Il fallait bien que ça arrive : après s’être frottée au mannequinat, au théâtre, à la musique, avoir prêté son image à Olivier Assayas, Christophe Honoré ou encore Nan Goldin, Joana Preiss passe derrière la caméra. À l’origine de Sibérie, il y a un couple, celui qu’elle forme (ou formait) avec Bruno Dumont, un voyage en transsibérien et deux caméras DV. À l’arrivée, une suite de séquences plus ou moins intimes, plus ou moins spontanées, qui manque cruellement de cohérence.
La mise en film de l’intime est un exercice périlleux, dont la réussite ou non s’apprécie toujours de façon particulièrement subjective. La transformation d’une réalité quotidienne et personnelle en forme capable de résonner avec la vie émotionnelle du spectateur relève d’une alchimie délicate, aux lois mystérieuses. Pour réussir cette alchimie, Joana Preiss partait avec un handicap : pour autant que l’on puisse en juger par les images sélectionnées dans le montage final, la matière première qu’elle a rapportée de Sibérie n’était pas très riche. Il semble qu’il ne se soit pas passé grand-chose au cours de ce voyage, tant au niveau du vécu qu’au niveau de la production d’images. Le couple reste de bout en bout bloqué dans une même situation, à peu de choses près : on doute des sentiments de l’autre, on attaque certains pans de sa personnalité, on refuse les reproches. Les nombreuses conversations entre Joana et Bruno qui ponctuent Sibérie tournent à vide dès le départ et sont assez pénibles à écouter. Elles ressemblent à des exercices rhétoriques plus qu’à de réels actes de communication. Mis à part cela, Joana et Bruno mangent, boivent et lors de leurs escales, fréquentent les discothèques et les épiceries de nuit. Le caractère très ordinaire de tout cela n’aurait pas été dérangeant si les images exprimaient d’elles-mêmes quelque chose de la relation entre ces deux personnages, des sentiments qui les lient et éventuellement de leur expérience du voyage.
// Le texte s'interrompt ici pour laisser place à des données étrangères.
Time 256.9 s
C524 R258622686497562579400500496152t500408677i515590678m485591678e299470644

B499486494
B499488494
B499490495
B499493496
C’est le cas de quelques plans où l’on sent véritablement derrière la caméra le désir de regarder l’autre et de le mettre dans l’image. Mais ces moments restent trop sporadiques. L’image ne se présente que très rarement comme saisie de la présence charnelle de l’autre. C’était prévisible étant donné le choix de la caméra DV, particulièrement inadaptée au rendu des peaux et de la lumière.
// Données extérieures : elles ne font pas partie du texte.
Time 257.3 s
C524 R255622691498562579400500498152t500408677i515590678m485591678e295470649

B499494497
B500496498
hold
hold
Plate et granuleuse, l’image DV joue plutôt le rôle de commentaire constant de l’acte d’énonciation. Elle ouvre la voie vers un autre film possible : un film qui prendrait son projet même comme sujet. Sur ce registre également Sibérie joue par moments. Lors de leurs conversations, par exemple, les deux filmeurs mettent généralement en place un dispositif de champ-contrechamp à la saveur très fictionnelle, qui met en exergue la mise en scène de leur relation. La thématique de la représentation est également très présente dans les dialogues. La question de savoir quelle part de lui-même chacun accepte de laisser filmer, notamment, est fréquemment évoquée, au milieu de propos plus quelconques sur le cinéma en général. On regrette que Joana Preiss n’ait pas plus radicalement emprunté cette voie. Il y avait matière à fiction dans l’histoire de cette actrice qui décide de faire un film avec un cinéaste qu’elle admire, parce qu’elle a envie de se voir dans ses images. Lorsque cela finit par arriver, elle est déçue, effrayée presque, par le regard qu’il porte sur elle.
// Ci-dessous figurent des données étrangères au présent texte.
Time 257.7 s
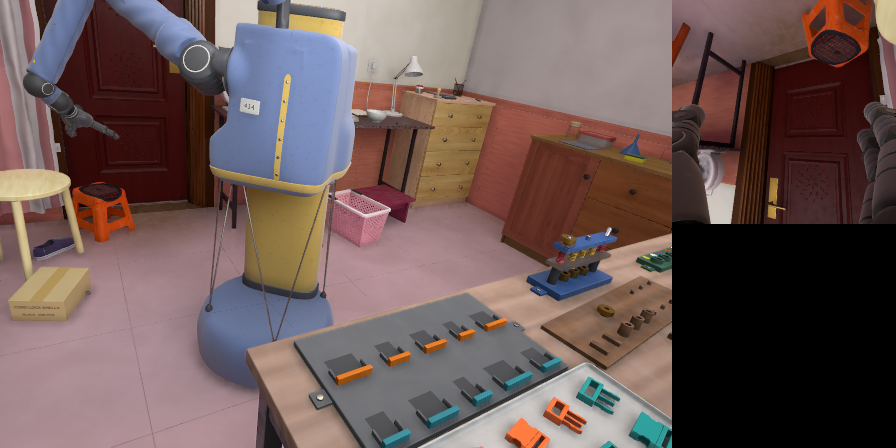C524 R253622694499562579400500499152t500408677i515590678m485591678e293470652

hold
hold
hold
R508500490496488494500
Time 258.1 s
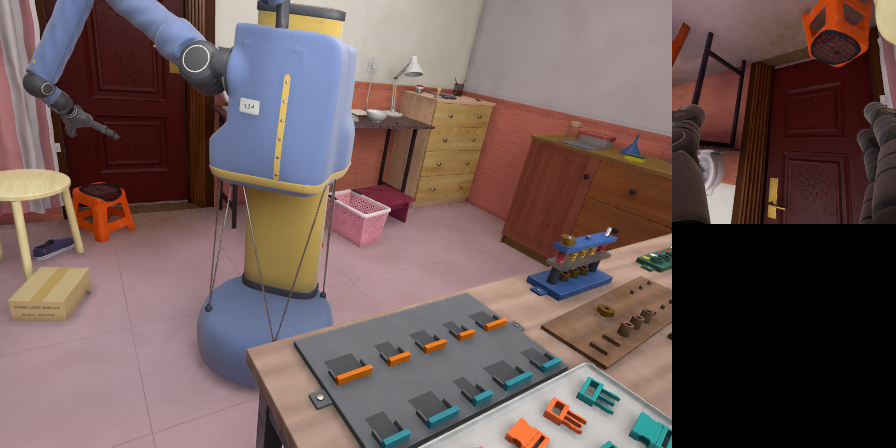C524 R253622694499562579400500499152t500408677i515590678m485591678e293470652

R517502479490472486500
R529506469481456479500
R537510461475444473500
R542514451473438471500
Sibérie est plus qu’un banal journal de voyage, il témoigne d’un certain sens de la mise en scène. Mais les efforts de Joana Preiss pour transfigurer le réel restent embryonnaires. Trop soumis à la réalité du voyage, le film ne cesse de perdre consistance faute d’adopter une direction narrative et formelle précise. De quelque façon que l’on choisisse de l’aborder, c’est inévitablement le remplissage qui domine.